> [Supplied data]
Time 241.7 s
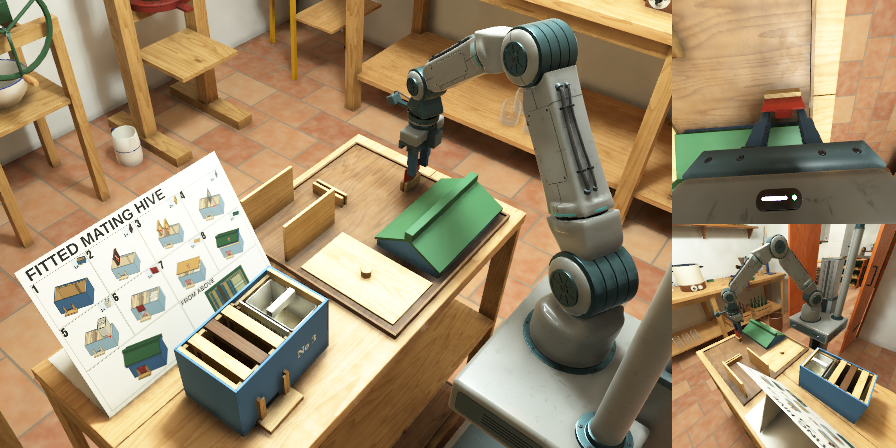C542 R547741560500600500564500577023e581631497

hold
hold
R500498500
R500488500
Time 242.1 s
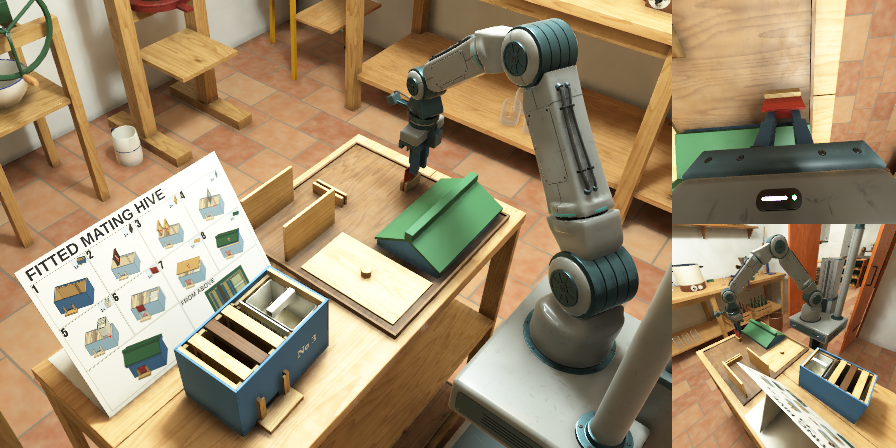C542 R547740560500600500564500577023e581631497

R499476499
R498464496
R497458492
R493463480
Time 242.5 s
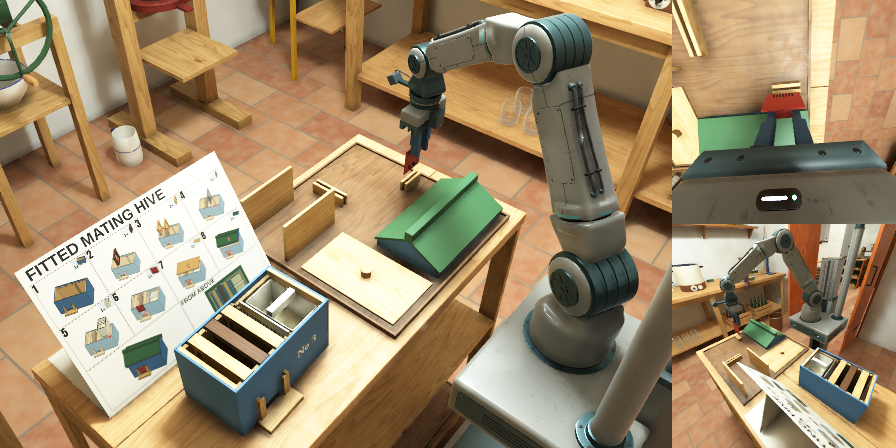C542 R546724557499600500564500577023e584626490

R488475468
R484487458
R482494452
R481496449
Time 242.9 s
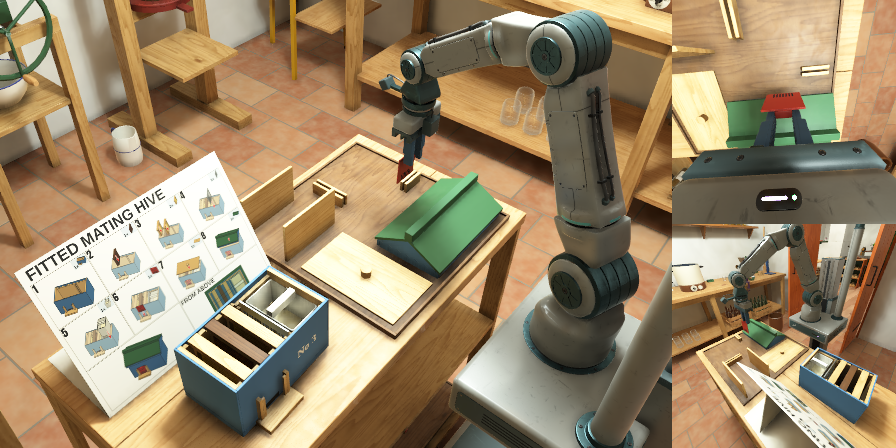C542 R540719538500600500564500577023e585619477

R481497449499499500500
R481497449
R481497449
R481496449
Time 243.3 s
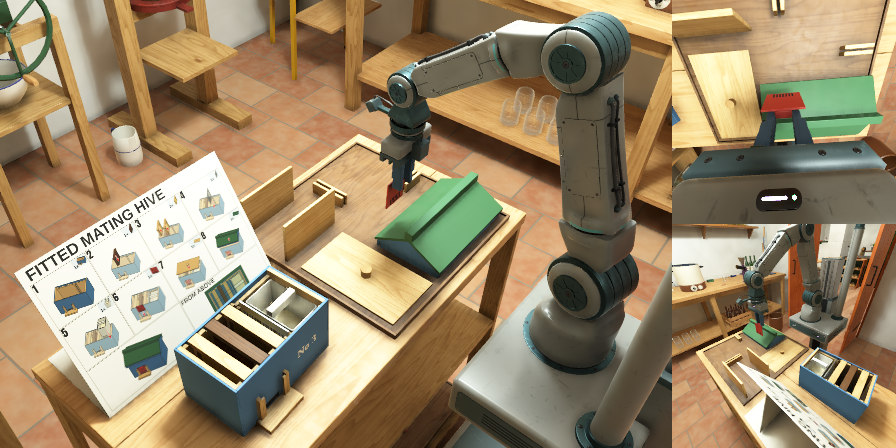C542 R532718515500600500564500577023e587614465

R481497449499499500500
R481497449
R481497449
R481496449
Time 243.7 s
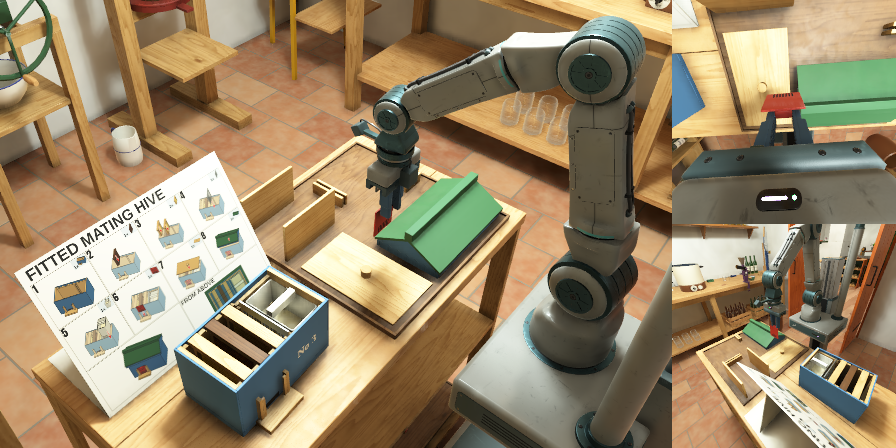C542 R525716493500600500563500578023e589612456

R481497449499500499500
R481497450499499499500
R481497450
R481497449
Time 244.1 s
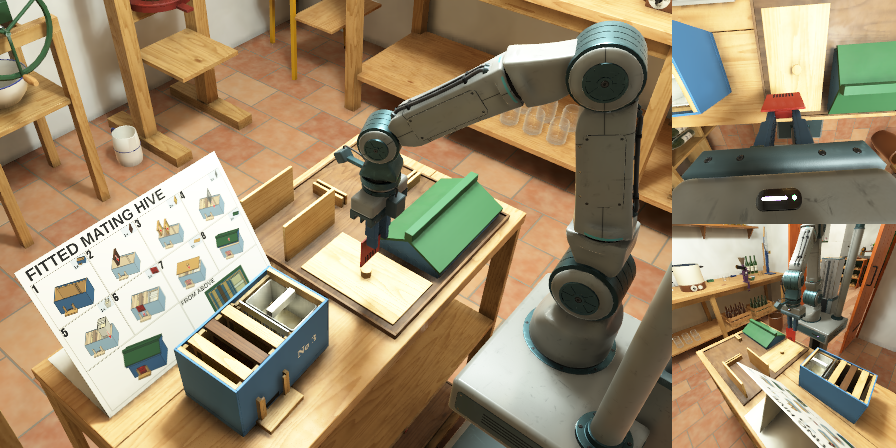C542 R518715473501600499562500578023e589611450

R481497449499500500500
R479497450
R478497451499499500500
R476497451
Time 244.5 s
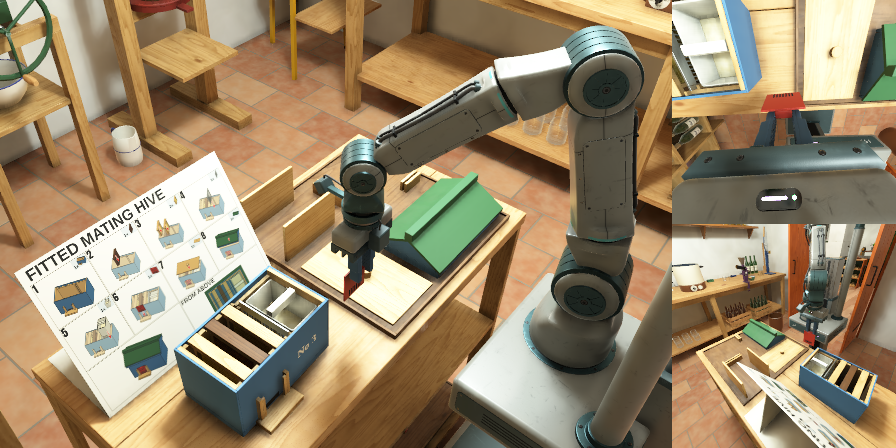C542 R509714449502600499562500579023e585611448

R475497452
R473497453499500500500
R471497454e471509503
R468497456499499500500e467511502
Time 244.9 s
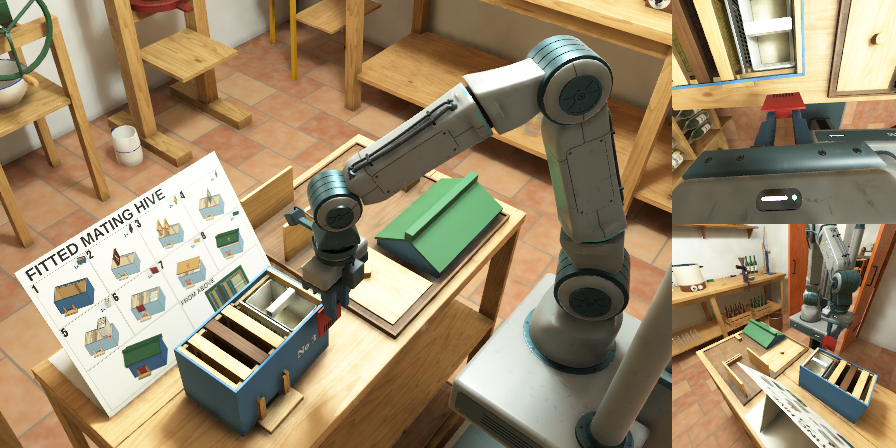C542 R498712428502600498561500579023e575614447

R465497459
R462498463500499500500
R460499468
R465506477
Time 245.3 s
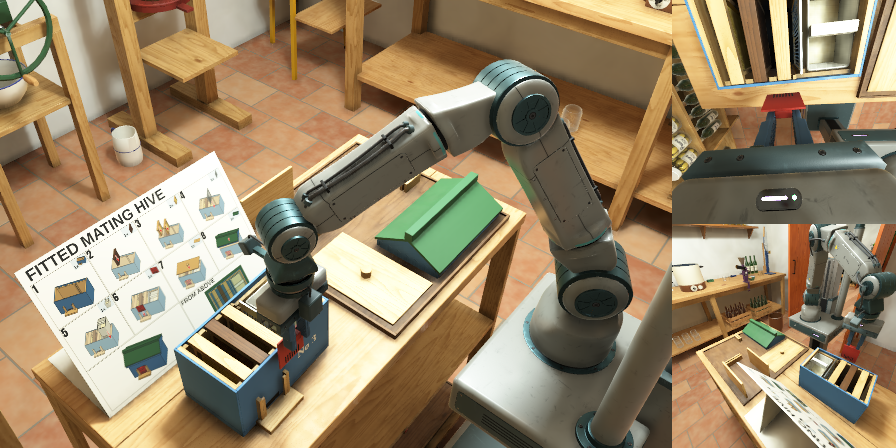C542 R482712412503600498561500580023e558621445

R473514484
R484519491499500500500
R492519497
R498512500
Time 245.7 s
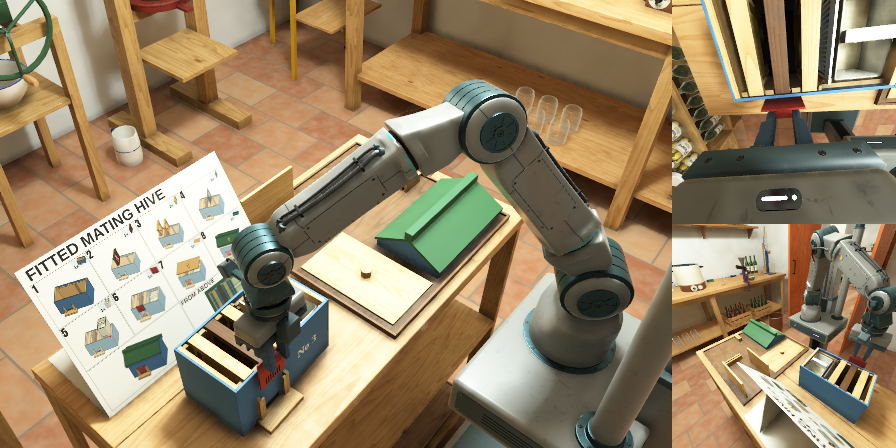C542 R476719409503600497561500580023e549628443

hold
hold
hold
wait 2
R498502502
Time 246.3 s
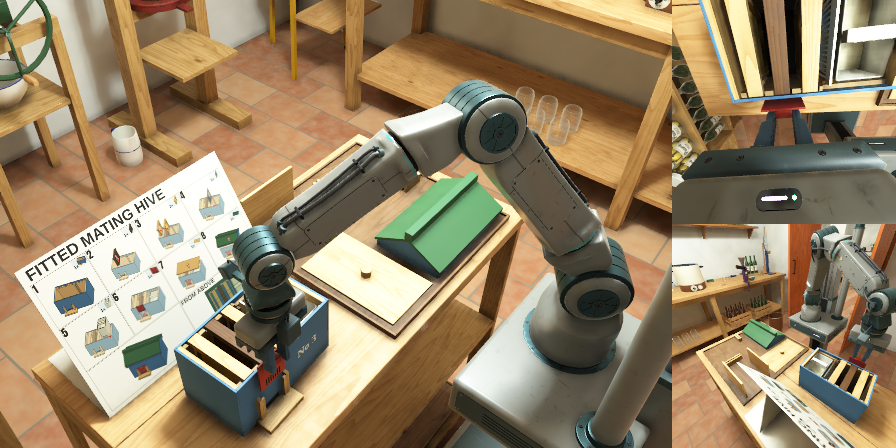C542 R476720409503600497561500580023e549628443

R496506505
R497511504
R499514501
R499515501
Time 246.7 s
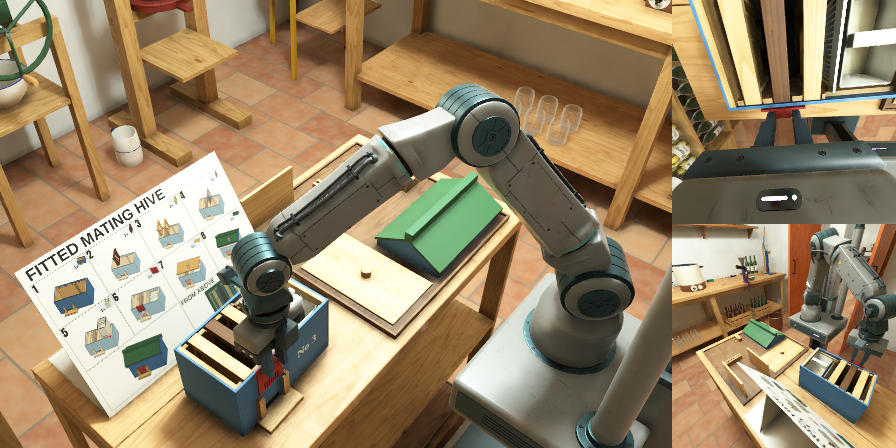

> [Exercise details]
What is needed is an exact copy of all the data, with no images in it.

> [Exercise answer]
Time 241.7 s
C542 R547741560500600500564500577023e581631497

hold
hold
R500498500
R500488500
Time 242.1 s
C542 R547740560500600500564500577023e581631497

R499476499
R498464496
R497458492
R493463480
Time 242.5 s
C542 R546724557499600500564500577023e584626490

R488475468
R484487458
R482494452
R481496449
Time 242.9 s
C542 R540719538500600500564500577023e585619477

R481497449499499500500
R481497449
R481497449
R481496449
Time 243.3 s
C542 R532718515500600500564500577023e587614465

R481497449499499500500
R481497449
R481497449
R481496449
Time 243.7 s
C542 R525716493500600500563500578023e589612456

R481497449499500499500
R481497450499499499500
R481497450
R481497449
Time 244.1 s
C542 R518715473501600499562500578023e589611450

R481497449499500500500
R479497450
R478497451499499500500
R476497451
Time 244.5 s
C542 R509714449502600499562500579023e585611448

R475497452
R473497453499500500500
R471497454e471509503
R468497456499499500500e467511502
Time 244.9 s
C542 R498712428502600498561500579023e575614447

R465497459
R462498463500499500500
R460499468
R465506477
Time 245.3 s
C542 R482712412503600498561500580023e558621445

R473514484
R484519491499500500500
R492519497
R498512500
Time 245.7 s
C542 R476719409503600497561500580023e549628443

hold
hold
hold
wait 2
R498502502
Time 246.3 s
C542 R476720409503600497561500580023e549628443

R496506505
R497511504
R499514501
R499515501
Time 246.7 s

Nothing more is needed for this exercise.